Nudges, Devops and getting people to do the Right Thing

Marc Jones
4 min readApr 27, 2020

--

So what is a nudge and how can they help us get people to do the right thing? Let’s start with wikipedia for the obligatory definition.

Nudge is a concept in behavioral science, political theory and behavioral economics which proposes positive reinforcement and indirect suggestions as ways to influence the behavior and decision making of groups or individuals.

Nudges were popularised by Richard Thaler and Cass Sunstein’s book Nudge: Improving Decisions About Health, Wealth, and Happiness, but before you go away and read all three hundred pages, read this post. Nudges are such a simple and effective concept that by the end of this post you’ll be able to identify ways to apply Nudges to your own Devops challenges.

Two urinals side by side with small fly drawing
One of the most famous, and silly, examples of a nudge can be seen here in an Amsterdam airport in the 1990s. A small fly drawn onto the urinal with the goal of improving accuracy and avoiding mess.

So what have nudges got to do with devops? Well, devops is, in my interpretation at least, not just about tools and automation, but about individuals and change, and unlike computers, people can’t be automated to do things in a new way. If you have read the likes of Daniel Pink’s Drive then you’ll be familiar with the value of autonomy in the workplace, particularly in professions such as software engineering. Autonomy is an essential pillar of a motivated and happy workforce and therefore it should be a goal to avoid sacrificing autonomy on the arduous road to devops nirvana; tempting as it may be.

The gist of it is this: a nudge is anything that will make it easier for someone to make a better decision or perform a task to a higher standard without removing autonomy. This could come in many forms, for example setting a default value for a checkbox or creating checklists, dashboards, alerts, tools or libraries but critically they should not be mandated.

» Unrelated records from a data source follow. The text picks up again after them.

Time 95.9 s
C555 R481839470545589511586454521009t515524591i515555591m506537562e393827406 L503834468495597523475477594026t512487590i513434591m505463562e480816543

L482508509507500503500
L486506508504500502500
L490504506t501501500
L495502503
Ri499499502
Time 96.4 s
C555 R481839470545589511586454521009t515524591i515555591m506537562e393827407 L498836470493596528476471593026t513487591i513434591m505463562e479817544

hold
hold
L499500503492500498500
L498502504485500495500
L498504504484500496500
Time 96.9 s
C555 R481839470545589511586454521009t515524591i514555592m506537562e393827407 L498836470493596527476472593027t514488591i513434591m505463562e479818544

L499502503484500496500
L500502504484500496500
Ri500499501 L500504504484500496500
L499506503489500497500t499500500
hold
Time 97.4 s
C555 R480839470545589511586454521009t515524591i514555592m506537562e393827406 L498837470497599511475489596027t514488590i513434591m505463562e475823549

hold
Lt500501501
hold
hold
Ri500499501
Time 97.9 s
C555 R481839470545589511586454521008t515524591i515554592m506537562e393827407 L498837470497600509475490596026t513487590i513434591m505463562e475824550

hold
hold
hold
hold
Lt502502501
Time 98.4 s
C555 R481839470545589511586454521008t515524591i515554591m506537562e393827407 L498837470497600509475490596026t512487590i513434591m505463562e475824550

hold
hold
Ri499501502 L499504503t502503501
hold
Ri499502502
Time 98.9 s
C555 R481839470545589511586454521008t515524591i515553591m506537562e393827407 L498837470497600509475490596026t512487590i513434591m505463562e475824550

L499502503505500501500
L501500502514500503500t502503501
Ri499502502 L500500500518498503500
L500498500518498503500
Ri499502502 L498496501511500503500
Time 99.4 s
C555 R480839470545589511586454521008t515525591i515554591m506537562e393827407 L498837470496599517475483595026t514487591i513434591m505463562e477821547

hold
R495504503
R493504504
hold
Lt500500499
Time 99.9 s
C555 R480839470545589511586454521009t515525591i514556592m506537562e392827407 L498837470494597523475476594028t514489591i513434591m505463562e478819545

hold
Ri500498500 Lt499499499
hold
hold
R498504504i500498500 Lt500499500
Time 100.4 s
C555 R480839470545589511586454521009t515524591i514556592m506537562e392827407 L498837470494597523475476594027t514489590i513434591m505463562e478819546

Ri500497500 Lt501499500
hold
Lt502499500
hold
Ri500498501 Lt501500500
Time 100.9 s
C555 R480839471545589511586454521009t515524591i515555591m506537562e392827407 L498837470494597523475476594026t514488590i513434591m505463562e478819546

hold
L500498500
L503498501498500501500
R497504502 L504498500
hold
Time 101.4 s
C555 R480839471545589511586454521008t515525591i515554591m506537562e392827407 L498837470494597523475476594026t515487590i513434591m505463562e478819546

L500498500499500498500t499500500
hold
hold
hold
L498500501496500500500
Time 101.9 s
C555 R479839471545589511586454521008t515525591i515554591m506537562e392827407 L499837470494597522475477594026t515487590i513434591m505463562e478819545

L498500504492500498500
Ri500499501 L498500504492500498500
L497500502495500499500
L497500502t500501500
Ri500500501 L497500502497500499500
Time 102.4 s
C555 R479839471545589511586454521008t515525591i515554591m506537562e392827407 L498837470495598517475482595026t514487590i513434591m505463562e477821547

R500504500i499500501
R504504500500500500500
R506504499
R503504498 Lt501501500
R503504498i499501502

This will probably make more sense with a few examples so let’s take a closer look.

Whilst working for a company that ran a 24/7 trading platform we agreed that it would be the right thing for the software engineers to start managing their own deployments into production. In the past this had been performed by a separate ops team who had been running deployments in the early hours of the day which came with a whole bunch of complications (including the infamous “throw it over the wall” culture) we were keen to get away from.

Although by this point the microservices were zero-downtime deployable and deployments were fully-automated, no production deployment is truly risk-free, and we wanted the engineers to minimise that risk by avoiding deployments at particularly busy times. We could have opted to modify our deployment system to block out busy times but this would have been difficult and time-consuming to “codify” as it wasn’t necessarily predictable and there are lots of edge cases, for example rushing out a super critical production fix.

This is a great case for a nudge. We needed to find a way for engineers to have the autonomy to deploy when they wanted but at the same time help them provide them with the context and information to make good decisions.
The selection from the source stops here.